In their submission on the freshwater reforms, he says NZIPIM stated the need for 300-400 planners to service both farmers and growers with these FEPs. He says if the industry achieved 200 planners, it would still be a huge challenge to be able to meet the sorts of FEP numbers predicted and submit them to regional councils.

Macaulay says the issue has been discussed with the central Government.

“I understand it’s at the top of mind for a lot of government agencies in terms of how they are going to build this capability and capacity and it’s no easy fix because it’s a challenge to be able to upskill individuals,” he said.

He says any new professionals would not need to be familiar with the rules and understand how environmental planning works within a farm system.

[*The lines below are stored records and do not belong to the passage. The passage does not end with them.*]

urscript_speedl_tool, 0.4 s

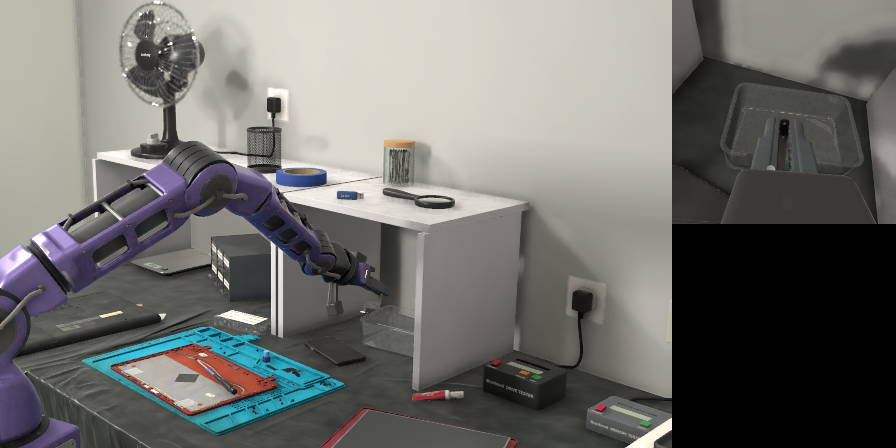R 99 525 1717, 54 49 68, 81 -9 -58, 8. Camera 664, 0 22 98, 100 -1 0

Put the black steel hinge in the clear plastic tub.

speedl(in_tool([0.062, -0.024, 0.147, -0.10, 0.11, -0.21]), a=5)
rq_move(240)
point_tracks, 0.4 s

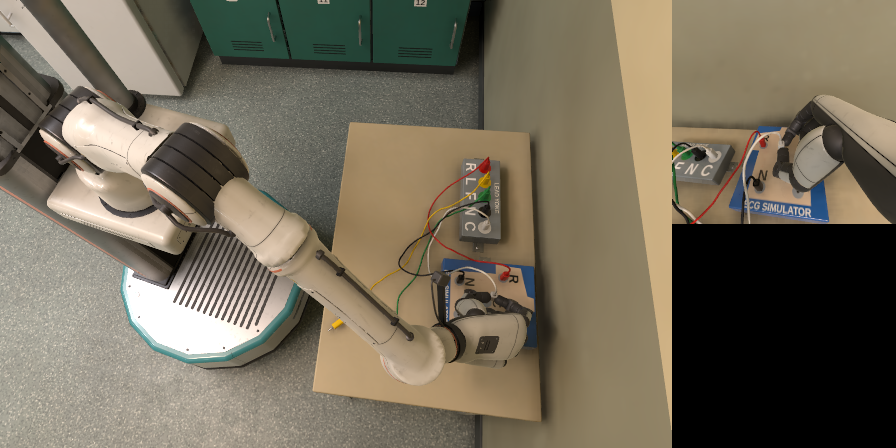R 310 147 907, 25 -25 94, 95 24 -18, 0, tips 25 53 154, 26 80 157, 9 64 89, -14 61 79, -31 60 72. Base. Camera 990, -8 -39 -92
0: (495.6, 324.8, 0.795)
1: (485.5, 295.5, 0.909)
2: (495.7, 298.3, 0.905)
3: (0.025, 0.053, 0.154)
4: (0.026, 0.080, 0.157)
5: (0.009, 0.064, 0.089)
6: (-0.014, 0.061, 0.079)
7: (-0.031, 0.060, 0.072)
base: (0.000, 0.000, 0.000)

“It won’t be a case of flicking a switch and they are all going to materialise,” he said.

“It’s going to take time and we do have farm environmental planners out there across different regions at the moment and it’s about how we build that next tranche of environmental planners out there.”

He would not be surprised if some farm consultants or other rural professionals become farm environmental planners or offer that service as part of their business.

“The question is how many of those will want to migrate or as part of their service, offer their farming clients FEPs, and that’s a difficult question to answer,” he said.

“I don’t know how many of them would choose to move into that space.”

Macaulay says people with backgrounds in resource management who had not come through traditional rural education backgrounds, such as Lincoln or Massey universities, could also migrate into jobs in the primary industry, such as ecology and other natural sciences.

These people could choose to invest in upskilling themselves into farm systems and move into farm environmental planning.

NZIPIM’s immediate goal is to try and get as much information as possible out to its members about the new rules, as many were still trying to come to terms with what the new regulations meant.

Beyond that, he says they will organise forums to expand the knowledge base of their members, outlining what the rules are and what they look like when applied to a farm operation.